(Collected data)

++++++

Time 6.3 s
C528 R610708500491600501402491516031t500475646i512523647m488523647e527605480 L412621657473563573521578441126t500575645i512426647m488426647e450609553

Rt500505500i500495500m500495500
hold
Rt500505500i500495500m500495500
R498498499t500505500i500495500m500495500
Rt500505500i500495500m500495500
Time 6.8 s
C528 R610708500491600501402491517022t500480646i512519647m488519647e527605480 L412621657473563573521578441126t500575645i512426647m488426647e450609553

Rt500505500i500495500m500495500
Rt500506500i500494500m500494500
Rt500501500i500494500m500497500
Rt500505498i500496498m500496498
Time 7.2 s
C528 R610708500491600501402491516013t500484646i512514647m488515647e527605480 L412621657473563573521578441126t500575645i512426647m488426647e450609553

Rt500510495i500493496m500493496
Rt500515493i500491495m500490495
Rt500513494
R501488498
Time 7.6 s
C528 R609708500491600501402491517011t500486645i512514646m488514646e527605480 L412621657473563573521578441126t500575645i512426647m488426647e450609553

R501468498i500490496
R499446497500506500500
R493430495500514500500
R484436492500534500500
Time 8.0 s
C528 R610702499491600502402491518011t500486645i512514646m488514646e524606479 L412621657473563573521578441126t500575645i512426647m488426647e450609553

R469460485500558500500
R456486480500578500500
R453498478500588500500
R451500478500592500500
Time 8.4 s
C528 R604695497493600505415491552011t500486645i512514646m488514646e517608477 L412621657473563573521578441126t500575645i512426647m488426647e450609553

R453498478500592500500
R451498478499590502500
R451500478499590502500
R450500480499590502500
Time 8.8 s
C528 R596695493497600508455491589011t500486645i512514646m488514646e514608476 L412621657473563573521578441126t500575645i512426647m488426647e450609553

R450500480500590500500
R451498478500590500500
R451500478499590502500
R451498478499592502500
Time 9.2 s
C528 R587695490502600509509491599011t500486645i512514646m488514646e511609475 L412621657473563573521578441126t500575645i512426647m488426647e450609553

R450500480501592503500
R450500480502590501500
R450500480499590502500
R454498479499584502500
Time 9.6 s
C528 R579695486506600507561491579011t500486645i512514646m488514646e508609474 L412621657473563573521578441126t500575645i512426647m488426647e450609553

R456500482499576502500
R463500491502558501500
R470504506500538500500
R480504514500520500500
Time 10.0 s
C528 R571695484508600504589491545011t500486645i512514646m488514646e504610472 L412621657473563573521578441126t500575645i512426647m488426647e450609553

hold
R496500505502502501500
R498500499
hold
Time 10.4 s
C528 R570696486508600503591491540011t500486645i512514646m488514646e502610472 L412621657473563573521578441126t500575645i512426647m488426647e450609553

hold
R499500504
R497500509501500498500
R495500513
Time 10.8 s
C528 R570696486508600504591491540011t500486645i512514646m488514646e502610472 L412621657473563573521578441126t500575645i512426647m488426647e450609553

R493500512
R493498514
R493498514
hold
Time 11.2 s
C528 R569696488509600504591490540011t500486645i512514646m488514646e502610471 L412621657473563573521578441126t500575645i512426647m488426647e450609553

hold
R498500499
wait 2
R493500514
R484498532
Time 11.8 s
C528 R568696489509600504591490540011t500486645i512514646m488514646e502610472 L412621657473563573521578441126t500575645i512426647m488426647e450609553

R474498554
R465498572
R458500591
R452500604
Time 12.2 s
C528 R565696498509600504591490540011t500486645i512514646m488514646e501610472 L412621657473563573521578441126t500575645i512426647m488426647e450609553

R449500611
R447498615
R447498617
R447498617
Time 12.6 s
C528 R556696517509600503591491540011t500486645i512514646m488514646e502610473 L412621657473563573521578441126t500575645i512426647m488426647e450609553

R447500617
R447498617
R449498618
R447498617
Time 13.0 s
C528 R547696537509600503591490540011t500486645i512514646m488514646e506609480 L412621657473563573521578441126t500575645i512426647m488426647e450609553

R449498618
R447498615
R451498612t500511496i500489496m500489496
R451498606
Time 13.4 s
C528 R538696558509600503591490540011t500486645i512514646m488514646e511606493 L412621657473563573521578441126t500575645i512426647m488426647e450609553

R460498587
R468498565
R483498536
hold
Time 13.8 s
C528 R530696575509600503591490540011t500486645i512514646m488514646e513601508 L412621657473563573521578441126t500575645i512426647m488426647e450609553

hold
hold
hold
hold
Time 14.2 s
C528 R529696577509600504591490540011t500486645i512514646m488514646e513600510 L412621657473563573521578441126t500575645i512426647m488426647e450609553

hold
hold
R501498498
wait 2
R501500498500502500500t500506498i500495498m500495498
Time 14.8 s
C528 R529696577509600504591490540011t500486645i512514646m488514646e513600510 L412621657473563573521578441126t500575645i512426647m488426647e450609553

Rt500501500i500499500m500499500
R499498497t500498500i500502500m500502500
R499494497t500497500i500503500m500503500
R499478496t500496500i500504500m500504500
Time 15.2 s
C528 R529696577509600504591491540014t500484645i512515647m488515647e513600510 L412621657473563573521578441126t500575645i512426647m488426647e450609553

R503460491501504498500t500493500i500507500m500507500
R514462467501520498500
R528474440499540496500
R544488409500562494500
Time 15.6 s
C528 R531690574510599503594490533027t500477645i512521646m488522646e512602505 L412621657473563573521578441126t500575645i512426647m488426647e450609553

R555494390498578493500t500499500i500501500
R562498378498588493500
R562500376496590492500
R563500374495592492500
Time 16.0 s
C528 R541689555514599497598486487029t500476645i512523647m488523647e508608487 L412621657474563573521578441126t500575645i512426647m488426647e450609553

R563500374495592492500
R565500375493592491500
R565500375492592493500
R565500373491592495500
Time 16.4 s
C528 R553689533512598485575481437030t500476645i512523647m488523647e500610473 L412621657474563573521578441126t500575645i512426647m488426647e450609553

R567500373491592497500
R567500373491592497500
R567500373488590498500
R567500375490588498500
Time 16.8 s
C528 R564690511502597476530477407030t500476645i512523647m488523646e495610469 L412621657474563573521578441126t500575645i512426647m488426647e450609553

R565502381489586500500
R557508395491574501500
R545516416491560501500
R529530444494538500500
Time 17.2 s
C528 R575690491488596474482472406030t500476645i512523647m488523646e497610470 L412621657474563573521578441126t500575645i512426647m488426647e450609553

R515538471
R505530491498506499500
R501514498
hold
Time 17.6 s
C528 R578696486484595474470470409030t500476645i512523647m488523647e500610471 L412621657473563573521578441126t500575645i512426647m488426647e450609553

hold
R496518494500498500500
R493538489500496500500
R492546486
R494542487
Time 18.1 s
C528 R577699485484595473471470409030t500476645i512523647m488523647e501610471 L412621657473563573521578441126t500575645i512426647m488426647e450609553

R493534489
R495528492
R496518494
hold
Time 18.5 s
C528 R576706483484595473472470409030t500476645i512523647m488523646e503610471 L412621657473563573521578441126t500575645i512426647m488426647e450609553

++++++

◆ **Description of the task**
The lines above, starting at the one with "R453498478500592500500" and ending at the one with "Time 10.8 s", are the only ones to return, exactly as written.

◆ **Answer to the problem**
R453498478500592500500
R451498478499590502500
R451500478499590502500
R450500480499590502500
Time 8.8 s
C528 R596695493497600508455491589011t500486645i512514646m488514646e514608476 L412621657473563573521578441126t500575645i512426647m488426647e450609553

R450500480500590500500
R451498478500590500500
R451500478499590502500
R451498478499592502500
Time 9.2 s
C528 R587695490502600509509491599011t500486645i512514646m488514646e511609475 L412621657473563573521578441126t500575645i512426647m488426647e450609553

R450500480501592503500
R450500480502590501500
R450500480499590502500
R454498479499584502500
Time 9.6 s
C528 R579695486506600507561491579011t500486645i512514646m488514646e508609474 L412621657473563573521578441126t500575645i512426647m488426647e450609553

R456500482499576502500
R463500491502558501500
R470504506500538500500
R480504514500520500500
Time 10.0 s
C528 R571695484508600504589491545011t500486645i512514646m488514646e504610472 L412621657473563573521578441126t500575645i512426647m488426647e450609553

hold
R496500505502502501500
R498500499
hold
Time 10.4 s
C528 R570696486508600503591491540011t500486645i512514646m488514646e502610472 L412621657473563573521578441126t500575645i512426647m488426647e450609553

hold
R499500504
R497500509501500498500
R495500513
Time 10.8 s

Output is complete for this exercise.